Dans une heure Paris sera désarmé et Montmartre aux mains de vos amis.
GEORGES.—Voici mon testament, voici la nouvelle alliance.
Mais n'ai-je point lu qu'il n'y a point de testament sans un mort et d'alliance sans quelque sang versé?
SYGNE.—Que ce soit donc le mien?
GEORGES.—Ne me tentez pas.
SYGNE.—S'il n'y a point de Dieu pour toi, sois donc un homme au moins, et s'il n'y a point de justice, fais-la toi-même et agis suivant ta propre loi.
Celui qui a manqué à la fois humaine, qu'il meure! Me voici prête.

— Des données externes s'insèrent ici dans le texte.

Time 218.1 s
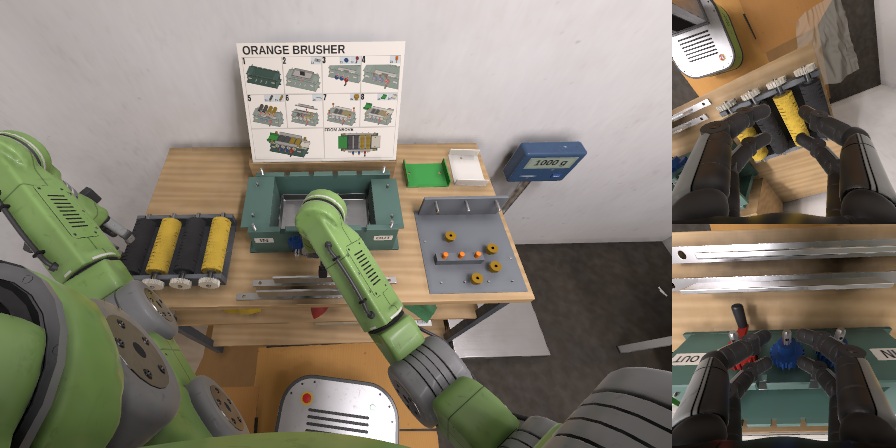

GEORGES.—Non, non! je ne tuerai point ma pauvre enfant!
SYGNE.—O Georges, tu m'aimes encore.
GEORGES.—Mais du moins, je vous déferai de cet homme.
SYGNE.—Ne le tue pas.
GEORGES.—Tenez-vous tant à sa vie?
SYGNE.—Aussi peu qu'à la mienne.
GEORGES.—Il mourra donc de ma main.
SYGNE.—Pourquoi t'occuper de cet homme?
GEORGES.—Je délivrerai le Roi de ses promesses.
SYGNE.—Qui est mort.
Il ne peut plus rendre la parole.
GEORGES.—Un écrit n'est pas une parole et peut être anéanti.
SYGNE.—Je te prierais donc en vain?
GEORGES.—En vain.
SYGNE.—Fais ce que tu veux.
GEORGES.—Je vous salue.
(Il s'éloigne, comptant ses pas jusqu'à la porte-fenêtre, et disparaît.)
SCÈNE III
(Entre TOUSSAINT TURELURE.)
TURELURE.—Eh bien, Madame?
(Elle lui tend en silence les papiers, il les prend, les vérifie d'un regard et sonne aussitôt.)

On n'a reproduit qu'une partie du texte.